Out West Arts: Performance at the end of the world

Opera, music, theater, and art in Los Angeles and beyond

Keeping Your Options Open

November 15, 2010

Susanna Mälkki and members of the L.A. Philharmonic Photo: mine 2010

Recently, a fellow blog reader and writer asked me whom I might like to see as music director of the Los Angeles Philharmonic other than Gustavo Dudamel. As regular (or even occasional) readers may know, I am no great fan of Dudamel here in Los Angeles. My efforts to offer his services in an amicable trade for other music directors around the country have been routinely rebuffed by friends and fellow music lovers. I was able to generate a significant number of names for a possible L.A. replacement featuring a wide range of people. But this weekend I realize I forgot one – Susanna Mälkki. A young woman on the rise, Mälkki has proven herself with numerous contemporary music assignments as well as on podiums of the world’s biggest orchestras in recent years. She has been the music director of the Ensemble Intercontemporain since 2006. The Finnish conductor made her local debut with the Los Angeles Philharmonic this weekend in a varied program that showcased both her affinity and acumen with contemporary music as well as her ability to martial a steady hand and firm control of a big Romantic masterwork.

The new music on the program was a U.S. Premiere of a Los Angeles Philharmonic co-commission from composer Mark-Anthony Turnage. Hammered Out received its first performance earlier this year at the Proms in London and like much of Turnage’s work, it shows an interest in popular American musical idioms. While jazz influences are common for him, Hammered Out is particularly infatuated with the kind of rhythmic devices used in contemporary popular R&B. Turnage himself mentions the influence of artists such as James Brown in a work like this and the intersecting percussion and horn parts made for an energetic cacophony if not one usually associated with the Walt Disney Concert Hall. Mälkki rose to the occasion here keeping everything together. Tight playing is one thing for a 5 to 20-piece ensemble backing up a singer like James Brown. Doing the same thing with nearly 100 orchestra musicians is quite another, and Mälkki exercised great control.
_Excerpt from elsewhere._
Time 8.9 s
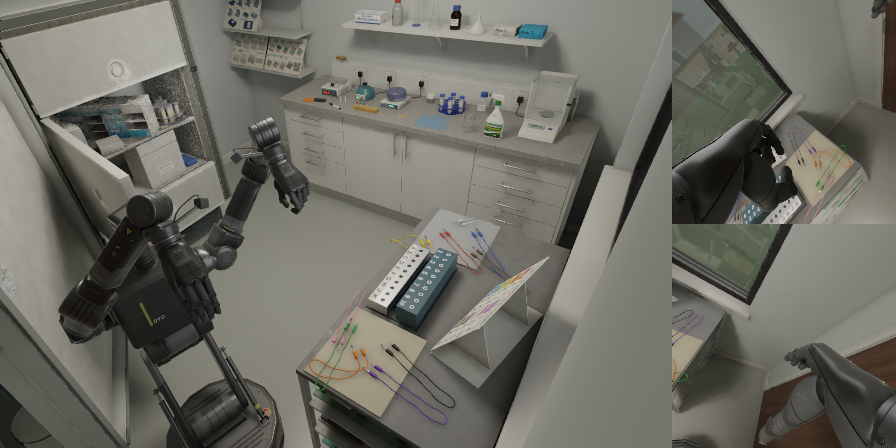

At the other end of Sunday’s program was another large scale work, Richard Strauss’ Also sprach Zarathustra. Certainly, it’s a familiar piece for the audience, and Mälkki kept the tone poem firmly rooted in its Romantic heritage. Again there was a controlled clarity and even-handedness that has been desperately lacking this season at Walt Disney Concert Hall. It was a lovely energy and a lovely performance. The rest of the show belonged to the first Mozart Violin Concerto with soloist and concertmaster Martin Chalifour. He played with an energetic and appropriately light touch for a work that rested comfortable in the middle of two much bigger endeavors. Let’s hope Susanna Mälkki is one name we see back on programs here soon.
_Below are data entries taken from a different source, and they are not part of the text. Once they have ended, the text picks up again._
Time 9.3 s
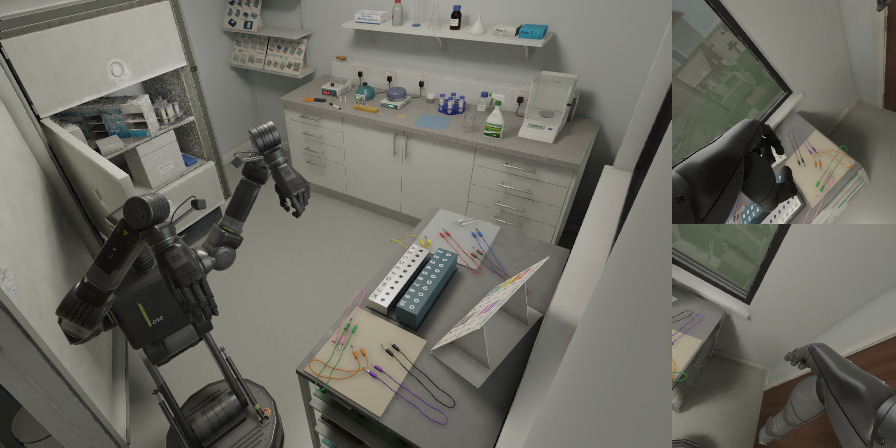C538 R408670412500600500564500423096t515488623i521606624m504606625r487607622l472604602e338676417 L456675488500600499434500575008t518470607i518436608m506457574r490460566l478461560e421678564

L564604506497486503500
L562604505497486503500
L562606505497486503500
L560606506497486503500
I saw Sunday's performance and must reluctantly confess -- I thought it a mess. I did appreciate "Hammered Out". But then on the Mozart and Struass i heard awkward entrances throughout, and at least two places in the Strauss where the brass was out of sync. I wanted to love Maikki. But I didn't experience the tightness you heard. From my second row seat, I watched the cellists grimace and eye-roll at the timing slips.
Fair enough. My thoughts about coordiantion had more to do with the Turnage piece than the Struass. I agree the brass has continued to struggle this season on and off. The Mozart was a bit heavy handed. Still, I found it overall more satisfying than not.
The brass is struggling this season? Could you be more specific?

To be fair MrC, the statement is a gross and probably unfair generalization. What might be more accurate to say is that to my admittedly amateur ear, missed entrances and missed notes from the brass section have become increasingly common in the six orchestral performances I’ve heard so far this season. Or at least more common than I remember in my prior experiences listening to the orchestra. I don’t want to put too fine a point on it and I don’t see it as some big harbinger of doom. My perception is that such errors are not typically the case nor am I sitting there with a score and a red pen checking them off as they occur. This is not really something I felt was worth mentioning in my original posts, because I don’t see it as that much of an issue and only brought it up in response to Tim’s comment.

More broadly “the brass” in and of itself is an unfair generalization. It is often the case that errors are just as, if not more, common in other parts of the orchestra and those in the brass are only more noticeable since they are so easily heard above everyone else. Secondly, “the brass” represents a lot of players depending on the given evening and if there are more frequent errors, they may belong to a small subset of players and not everyone. I don’t recall any wayward tuba solos at any time in the recent or distant past, but I couldn’t point my finger at anyone in particular if asked to. And finally, how much of this is playing and how much is lackluster conducting would be another matter for debate. The current music director, Mr. Dudamel, seems to be less concerned about when sounds occur than how loud they are when they do. Of course he only conducted half of the shows I’ve seen this fall so far so laying it all at his feet may not be appropriate either.